Danach kennen zwar die meisten Angehörigen die Zusatzangebote der Pflegeversicherung wie Tagespflege oder Kurz- und Verhinderungspflege. Doch sie nutzen sie nur in geringem Maß. Ein Grund sei, dass sich Pflegebedürftige ungern von Fremden betreuen ließen. Jedenfalls sei dringend mehr Beratung nötig.

Laut Herausgeberin Adelheid Kuhlmey ist die Zunahme von Pflegebedürftigkeit in Deutschland in den vergangenen zehn Jahren günstiger verlaufen als vorhergesagt. Das hänge damit zusammen, dass die Bevölkerung zwar älter werde, aber länger gesund bleibe. Zugleich könnte die Pflegebereitschaft in der Gesellschaft sinken, weil mit rückläufiger Geburtenzahl das Potenzial für Pflegekräfte ab- und die Zahl von Einfamilienhaushalten zunehme. Kuhlmey plädierte dafür, dass sich mehr Männer in der Pflege engagierten. 73 Prozent der Privatpflegenden seien Frauen.

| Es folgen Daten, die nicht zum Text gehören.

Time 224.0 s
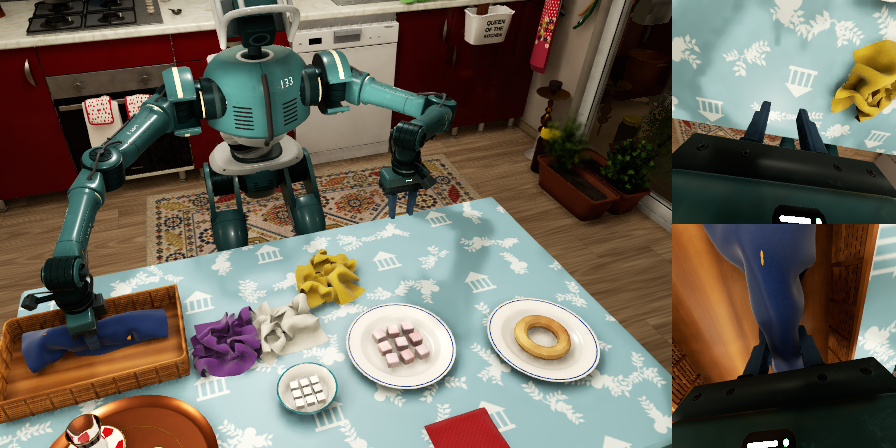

Litsch begrüßte grundsätzlich die Zusammenlegung der Ausbildung von Kranken- und Altenpflege, wie sie das Pflegeberufsgesetz der Bundesregierung vorsieht. Dies bringe eine höhere Durchlässigkeit in den Pflegeberufen mit sich. Zudem brauche man angesichts der mehrfacherkrankten älteren Menschen Fachkräfte, die nicht nur Alten-, sondern auch Krankenpflege beherrschten. Der Gesetzentwurf habe richtige Ziele, werde aber falsch umgesetzt, sagte Litsch.

Der Vorstand der Stiftung Patientenschutz, Eugen Brysch, warf der Bundesregierung vor, die Leistungen so kompliziert konzipiert zu haben, dass die überwältigende Mehrheit sie gar nicht in Anspruch nehmen kann oder will. 1,8 Millionen pflegebedürftige Menschen werden zu Hause betreut. Davon nutzen nur 67.000 Leistungen der Tages- und Nachtpflege.